What’s funny is a couple of weeks ago in the review group, I trashed Amazing Spider-Man #626 for Gaydos’ misplaced and gritty art. Where Gaydos failed, McCarthy gets it right. Spider-Man is in contrast to his surroundings, it is clear that he is not part of this world. He is something different from it, something amazing, spectacular even.
Then the crazy bits happen and everything goes all black hole sucking in colors. The art doesn’t help explain anything any more than the words do, but somehow they mesh to tell an interesting if slightly decompressed story.
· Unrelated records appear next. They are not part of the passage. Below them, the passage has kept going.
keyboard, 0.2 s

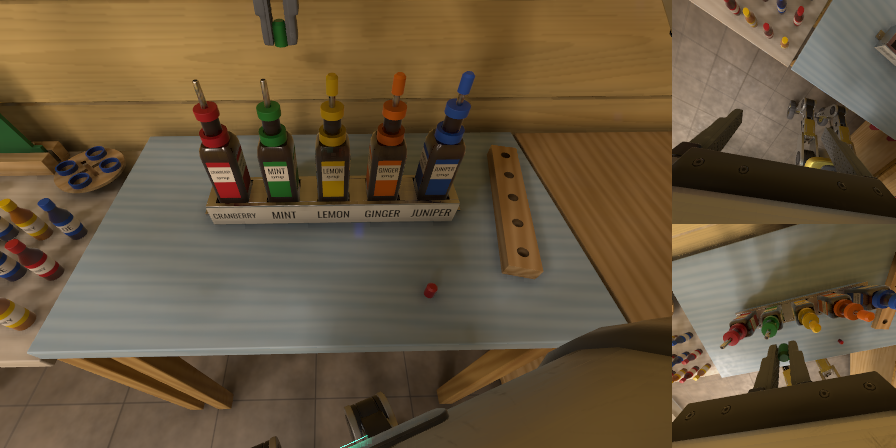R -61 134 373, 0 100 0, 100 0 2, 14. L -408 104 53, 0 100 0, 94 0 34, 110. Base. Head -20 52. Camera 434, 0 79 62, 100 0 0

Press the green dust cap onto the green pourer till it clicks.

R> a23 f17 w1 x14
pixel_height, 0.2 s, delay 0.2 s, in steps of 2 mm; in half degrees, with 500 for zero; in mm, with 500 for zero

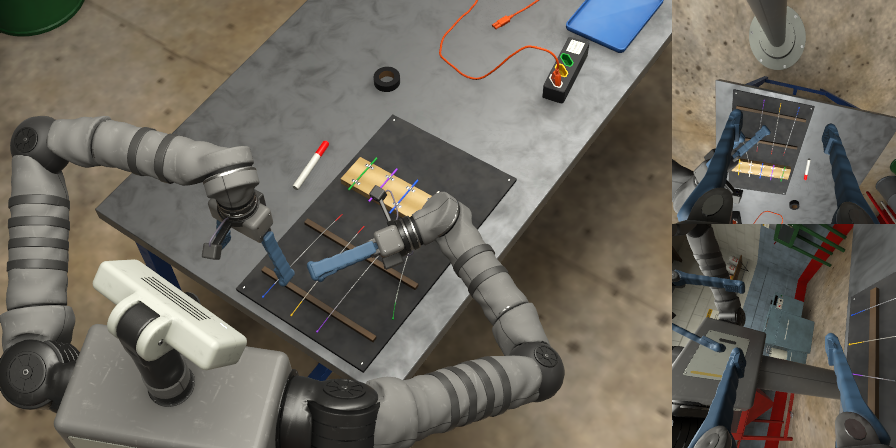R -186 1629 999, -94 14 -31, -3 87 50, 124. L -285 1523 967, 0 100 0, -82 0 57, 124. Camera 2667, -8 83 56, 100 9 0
It feels like it is all exposition and I believe that it is, that last page drums up the only feeling that the next issue must be read, although the art sure does make it interesting to look at.
Like Marvel Knights Strange Tales , this is a book aimed at getting some of the outlying niche readers to check out what is going on in the mainstream. It is an interesting idea and kind of backwards in a few ways. This might be the kind of project that would benefit from a hardcover graphic novel initial release, spots on NPR, and heavy book store rotation. I don’t know if Strange Tales’ recent collection is making that kind of mark, but releasing either in single issue format seems to fly against the nature of the audience the books are clearly aiming for.
It’s an interesting debut that has me absolutely dumb founded as to where it may be going. If you live on the edge and want a truly different comics experience but are afraid to try Skyscrapers of the Midwest or Tales Designed to Thrizzle , then this might be the book for you.